Venice is sinking and this time it may go under

Editor's Note: (David M. Perry is a journalist, historian and author of "Sacred Plunder: Venice and the Aftermath of the Fourth Crusade." He's the senior academic adviser to the History Department at the University of Minnesota. Follow him on Twitter. The views expressed here are those of the author. View more opinion articles on CNN. )

(CNN) Venice is sinking. In a way this isn't news. The mere survival of Venice in 2019 is a testament to the determination, ingenuity, collaboration, and ferocity of humans seeking to eke out a life in hostile environments.

David Perry

From its founding in the Early Middle Ages, Venice has had a fraught relationship with the sea, dependent on it for food and trade, protected from the mainland by the waters of the lagoon, yet always threatened by changing environmental conditions. Today, though, wind and water lash the palaces and churches with alarming frequency. "Acqua alta," the term locals use for when the water gets high, pours through the city, most recently even flooding the great church of San Marco. According to The Guardian, it's only the sixth recorded time the church has flooded in the last 1200 years, but the fourth in the last 20 years.
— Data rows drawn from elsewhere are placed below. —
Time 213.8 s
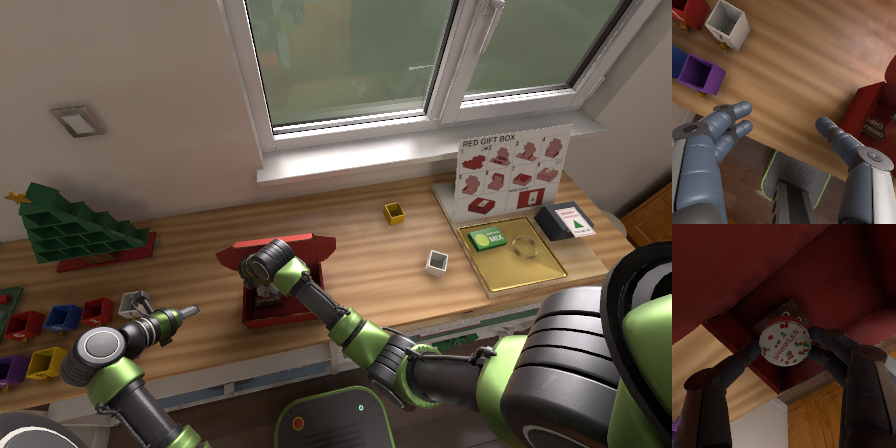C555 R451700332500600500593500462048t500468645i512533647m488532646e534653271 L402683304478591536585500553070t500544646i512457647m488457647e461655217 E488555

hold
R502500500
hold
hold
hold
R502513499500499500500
Venice is sinking, and this time it may go under.

Venetians have always recognized that human choices would shape their relationship with the natural world. The sixth-century Roman statesman Cassiodorus described the Venetians gorging themselves on fish, harvesting salt, and living in "scattered homes, not the product of Nature, but cemented by the care of man into a firm foundation." As Venice transformed politically first into a colony of Byzantium, then an independent city-state ruled by hereditary rulers, then an oligarchical republic, and finally into an empire with holdings across the seas, its residents understood that their fate would be determined at least in part by their relationship with the natural world, though not in simple or harmonious terms. Rather, as the French historian Elizabeth Crouzet-Pavan has shown, Venetians knew that the ecology of their lagoon was fragile and that either too much or not enough water flowing in or out could spell their destruction. They build up the thin islands that sheltered the lagoon. They engaged in complex hydrology projects to shift the flow of rivers. They watched as the neighboring city of Torcello collapsed in the mud, plague-ridden, malarial swamp.
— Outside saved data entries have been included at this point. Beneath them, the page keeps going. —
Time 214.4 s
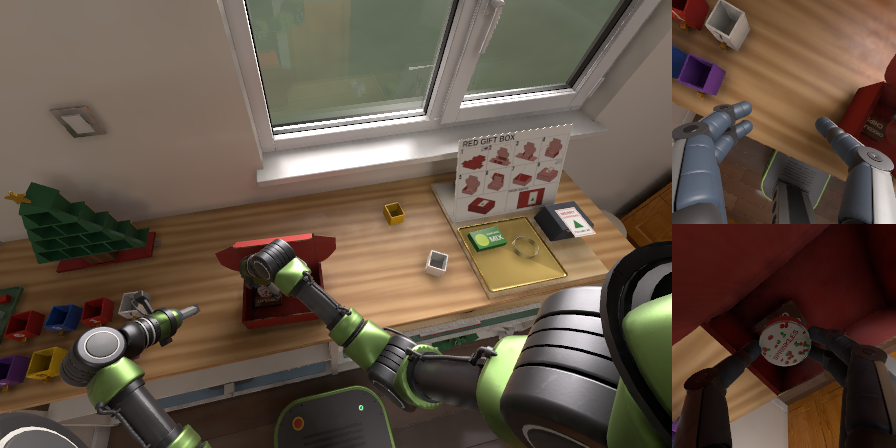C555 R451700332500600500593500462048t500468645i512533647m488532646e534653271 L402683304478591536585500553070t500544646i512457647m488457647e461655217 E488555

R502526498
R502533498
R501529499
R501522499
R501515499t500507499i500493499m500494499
I lived in Venice during the fall and winter of 2003, residing in a little apartment on the Street of Paradise, above an antique bookshop, right by the church of Santa Maria Formosa (the beautiful). I was studying how medieval Venetians told stories about their city, building rich narratives that linked the city's destiny to complicated networks of trade and culture that stretched across the Adriatic and Mediterranean Seas. Every day I would walk down streets that followed medieval paths and work with both textual and visual evidence in a library across from the great Basilica. Often I would wind my way through crowds of tourists and pigeons to the "prayer" door in the church, chatting with the guards as I made my way inside to stare up at gold mosaics.

How long until the great church is only accessible by boat, if at all?

Like medieval Venetians, the modern ones have turned to massive civic projects in an attempt to hold back the tide, patterning its Project Moses on similar works in Holland. Moses, a linked system of 78 gates, was proposed in the 1980s. Work began in 2003. Corruption scandals and incompetent management delayed completion, but it's scheduled to be fully operational by 2022. I worry, as do others, that at best a fully operational Project Moses would just buy time, but one cannot simply build a wall to stop the ever-rising waters and the fiercer weather caused in our warming world. We need global action.

There's a hope that the threat to Venice, the potential loss of so much beauty, might finally stir our political leadership around the world to action. If that were true, while so much could be saved, it would still be a sad indictment that only the Western European art mattered, rather than the millions or billions of people (often poor, often non-white) whose lives are threatened by a climate crisis largely of the West's making. Still, could the rising waters that imperil Venice prompt some sort of shift in mentality in those who have the power to help?

Signs aren't good. Even the regional council in Venice, meeting after the flood, rejected major measures designed to combat the climate crisis. Ironically, their council chamber started to flood even as they voted down the structural changes Venice -- and the world -- might need to take. If we want to save Venice, and more importantly save all the people whose lives are imperiled, I think we're going to need better leaders.